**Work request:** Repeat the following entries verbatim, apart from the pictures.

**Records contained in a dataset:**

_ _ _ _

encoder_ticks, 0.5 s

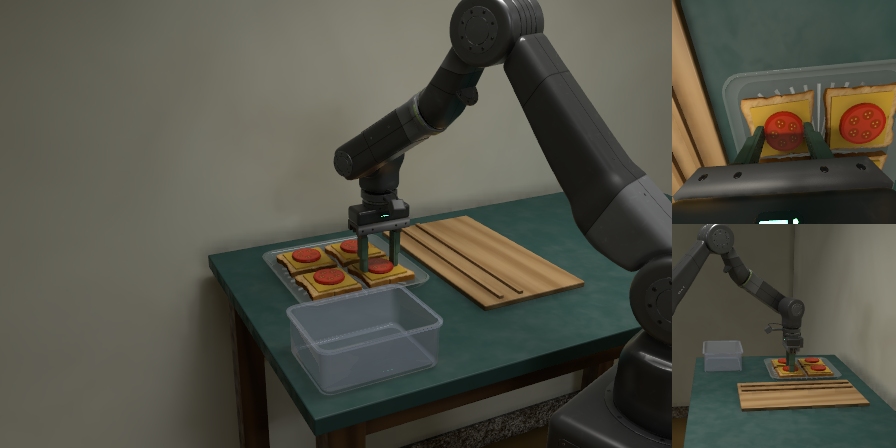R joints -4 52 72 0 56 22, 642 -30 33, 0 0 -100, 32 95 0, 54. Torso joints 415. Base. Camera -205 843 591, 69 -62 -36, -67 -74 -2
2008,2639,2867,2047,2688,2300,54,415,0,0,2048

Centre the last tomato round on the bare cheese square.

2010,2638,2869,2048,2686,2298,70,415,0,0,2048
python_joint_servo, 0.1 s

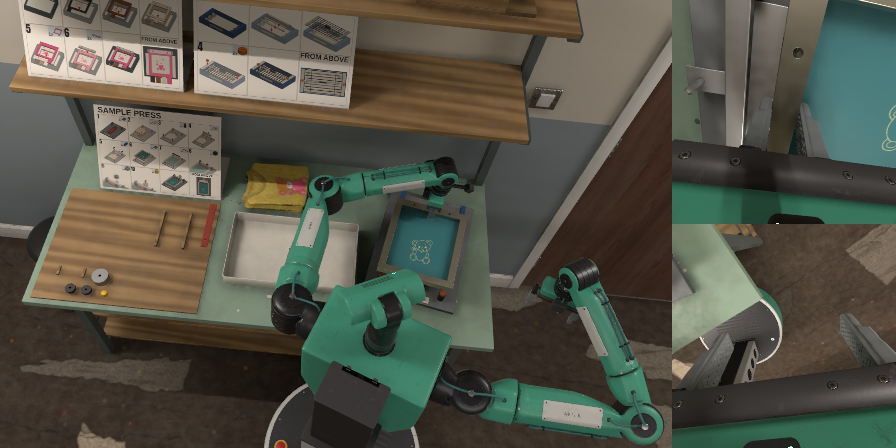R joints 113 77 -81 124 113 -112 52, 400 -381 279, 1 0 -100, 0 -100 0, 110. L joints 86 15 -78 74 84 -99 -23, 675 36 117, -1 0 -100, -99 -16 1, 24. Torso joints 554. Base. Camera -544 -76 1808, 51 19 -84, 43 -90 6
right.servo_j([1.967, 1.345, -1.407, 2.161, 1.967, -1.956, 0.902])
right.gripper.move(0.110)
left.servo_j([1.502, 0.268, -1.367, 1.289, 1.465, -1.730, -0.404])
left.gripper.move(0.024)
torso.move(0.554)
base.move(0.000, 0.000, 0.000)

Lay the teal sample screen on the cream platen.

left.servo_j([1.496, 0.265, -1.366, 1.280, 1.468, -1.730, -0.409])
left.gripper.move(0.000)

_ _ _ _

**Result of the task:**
encoder_ticks, 0.5 s

R joints -4 52 72 0 56 22, 642 -30 33, 0 0 -100, 32 95 0, 54. Torso joints 415. Base. Camera -205 843 591, 69 -62 -36, -67 -74 -2
2008,2639,2867,2047,2688,2300,54,415,0,0,2048

Centre the last tomato round on the bare cheese square.

2010,2638,2869,2048,2686,2298,70,415,0,0,2048
python_joint_servo, 0.1 s

R joints 113 77 -81 124 113 -112 52, 400 -381 279, 1 0 -100, 0 -100 0, 110. L joints 86 15 -78 74 84 -99 -23, 675 36 117, -1 0 -100, -99 -16 1, 24. Torso joints 554. Base. Camera -544 -76 1808, 51 19 -84, 43 -90 6
right.servo_j([1.967, 1.345, -1.407, 2.161, 1.967, -1.956, 0.902])
right.gripper.move(0.110)
left.servo_j([1.502, 0.268, -1.367, 1.289, 1.465, -1.730, -0.404])
left.gripper.move(0.024)
torso.move(0.554)
base.move(0.000, 0.000, 0.000)

Lay the teal sample screen on the cream platen.

left.servo_j([1.496, 0.265, -1.366, 1.280, 1.468, -1.730, -0.409])
left.gripper.move(0.000)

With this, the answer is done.